City in and county seat of Schleicher County, Texas, United States

Eldorado (/ˌɛl dəˈrɑːdoʊ/EL-də-RAH-doh, /-ˈreɪdoʊ/ -RAY-doh) is the only city in and the county seat of Schleicher County, Texas, United States. The population was 1,574 at the 2020 census. Eldorado is located on U.S. Highway 277, some 21 mi north of Sonora and 43 mi south of San Angelo, Texas.

==Geography==
Eldorado is located at (30.860746, −100.598329).

According to the United States Census Bureau, the city has a total area of 1.4 square miles (3.6 km^{2}), all land.

===Climate===

Climate data for Eldorado, Texas (1991–2020)
| Month | Jan | Feb | Mar | Apr | May | Jun | Jul | Aug | Sep | Oct | Nov | Dec | Year |
| Mean daily maximum °F (°C) | 57.7 (14.3) | 62.6 (17.0) | 70.0 (21.1) | 78.1 (25.6) | 84.8 (29.3) | 90.6 (32.6) | 92.7 (33.7) | 93.1 (33.9) | 86.4 (30.2) | 77.7 (25.4) | 66.1 (18.9) | 59.4 (15.2) | 76.6 (24.8) |
| Daily mean °F (°C) | 44.9 (7.2) | 49.2 (9.6) | 56.3 (13.5) | 64.1 (17.8) | 72.0 (22.2) | 78.3 (25.7) | 80.5 (26.9) | 80.6 (27.0) | 74.3 (23.5) | 65.0 (18.3) | 53.8 (12.1) | 46.7 (8.2) | 63.8 (17.7) |
| Mean daily minimum °F (°C) | 32.2 (0.1) | 35.8 (2.1) | 42.6 (5.9) | 50.1 (10.1) | 59.2 (15.1) | 66.1 (18.9) | 68.3 (20.2) | 68.1 (20.1) | 62.2 (16.8) | 52.3 (11.3) | 41.4 (5.2) | 34.1 (1.2) | 51.0 (10.6) |
| Average precipitation inches (mm) | 0.84 (21) | 1.14 (29) | 1.43 (36) | 1.49 (38) | 2.89 (73) | 2.15 (55) | 1.74 (44) | 2.56 (65) | 2.56 (65) | 2.76 (70) | 1.23 (31) | 1.11 (28) | 21.9 (555) |
| Average snowfall inches (cm) | 0.6 (1.5) | 0.3 (0.76) | 0.0 (0.0) | 0.0 (0.0) | 0.0 (0.0) | 0.0 (0.0) | 0.0 (0.0) | 0.0 (0.0) | 0.0 (0.0) | 0.0 (0.0) | 0.0 (0.0) | 0.2 (0.51) | 1.1 (2.77) |
Source: NOAA

==Demographics==
===2020 census===

As of the 2020 census, Eldorado had a population of 1,574 people living in 631 households.

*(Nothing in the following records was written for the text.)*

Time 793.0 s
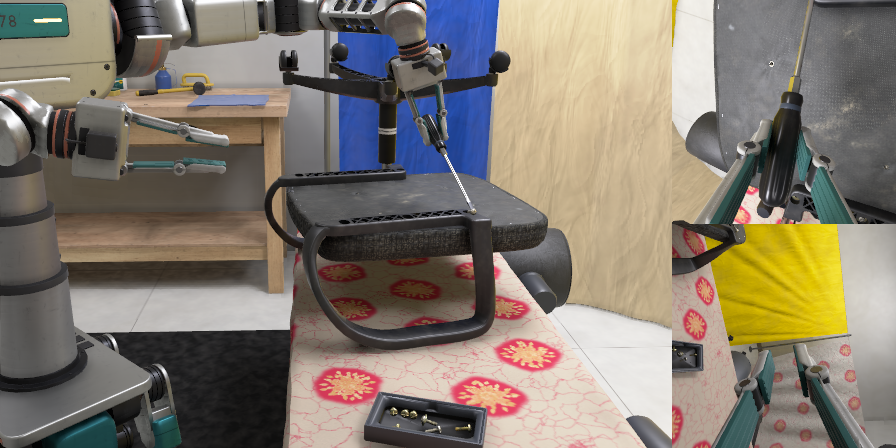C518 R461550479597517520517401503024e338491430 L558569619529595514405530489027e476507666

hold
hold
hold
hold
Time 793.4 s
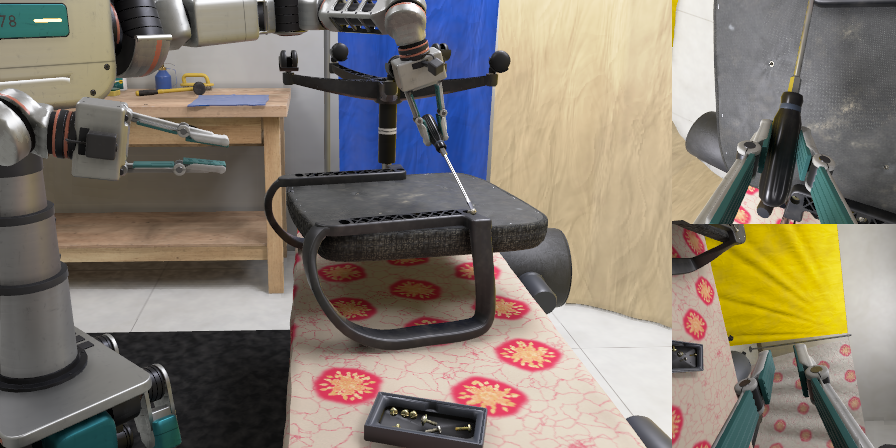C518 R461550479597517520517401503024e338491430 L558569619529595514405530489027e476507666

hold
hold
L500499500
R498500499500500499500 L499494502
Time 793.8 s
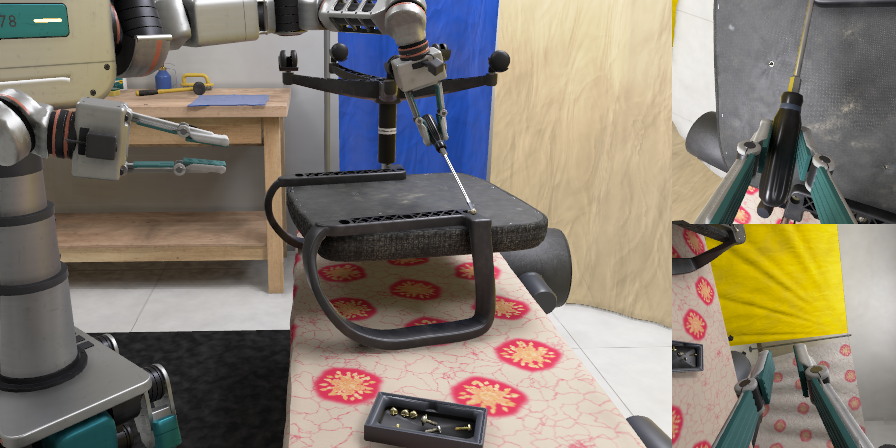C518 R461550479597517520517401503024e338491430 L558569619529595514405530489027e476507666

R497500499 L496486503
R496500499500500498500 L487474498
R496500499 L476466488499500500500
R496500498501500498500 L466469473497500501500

The median age was 39.5 years; 26.4% of the residents under 18 and 19.0% were 65 or older. For every 100 females, there were 98.2 males, and for every 100 females 18 and over, there were 93.6 males.

Of the occupied households, 35.2% had children under 18 living in them, 45.3% were married-couple households, 19.5% had a male householder with no spouse or partner present, 27.4% had a female householder with no spouse or partner present, and about 26.0% were made up of individuals; 14.0% had someone living alone who was 65 or older.

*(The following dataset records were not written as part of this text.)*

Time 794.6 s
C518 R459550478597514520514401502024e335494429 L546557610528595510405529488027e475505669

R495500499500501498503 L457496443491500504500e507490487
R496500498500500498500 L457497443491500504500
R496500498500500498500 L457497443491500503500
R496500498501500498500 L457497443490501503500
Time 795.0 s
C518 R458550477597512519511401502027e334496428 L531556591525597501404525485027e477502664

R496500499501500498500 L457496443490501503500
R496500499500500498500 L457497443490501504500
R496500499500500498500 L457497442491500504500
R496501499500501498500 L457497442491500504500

The city had 765 housing units, of which 17.5% were vacant. The homeowner vacancy rate was 2.3% and the rental vacancy rate was 6.3%.

None of the residents lived in urban areas, while 100.0% lived in rural areas.

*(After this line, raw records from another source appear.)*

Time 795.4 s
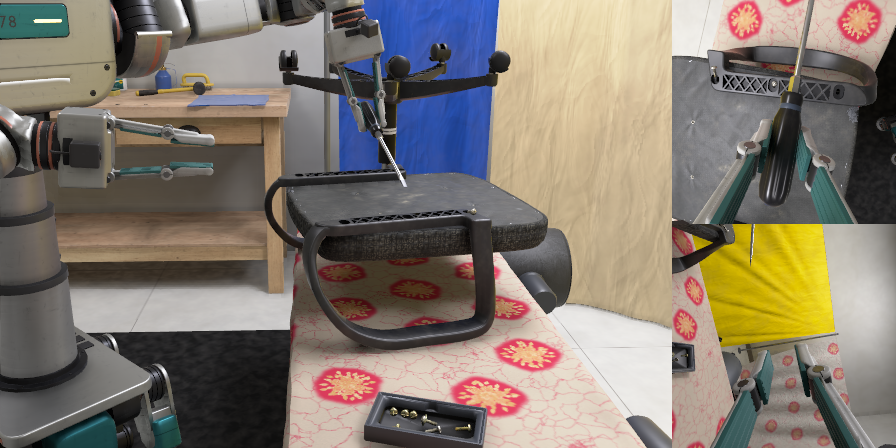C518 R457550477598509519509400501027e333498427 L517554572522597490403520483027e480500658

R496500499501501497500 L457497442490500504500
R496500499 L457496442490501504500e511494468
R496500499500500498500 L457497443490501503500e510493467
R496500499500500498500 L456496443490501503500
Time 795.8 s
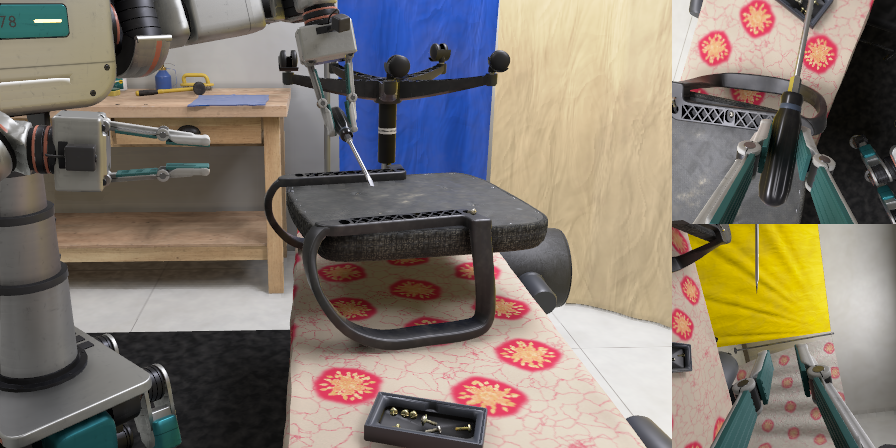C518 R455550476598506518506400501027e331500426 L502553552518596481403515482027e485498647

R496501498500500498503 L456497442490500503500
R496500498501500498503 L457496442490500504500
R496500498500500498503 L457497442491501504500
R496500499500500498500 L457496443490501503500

Racial composition as of the 2020 census
| Race | Number | Percentage |
|---|---|---|
| White | 700 | 44.5% |
| Black or African American | 23 | 1.5% |
| American Indian and Alaska Native | 13 | 0.8% |
| Asian | 9 | 0.6% |
| Native Hawaiian and other Pacific Islander | 3 | 0.2% |
| Some other race | 581 | 36.9% |
| Two or more races | 245 | 15.6% |
| Hispanic or Latino (of any race) | 1,047 | 66.5% |

===2000 census===

As of the census of 2000, 1,951 people, 712 households, and 513 families resided in the city. The population density was 1,408 PD/sqmi. The 838 housing units had an average density of 604.6 /sqmi. The racial makeup of the city was 70.63% White, 2.15% African American, 0.10% Native American, 0.26% Asian, 0.05% Pacific Islander, 24.24% from other races, and 2.56% from two or more races. Hispanics or Latinos of any race were 53.92% of the population.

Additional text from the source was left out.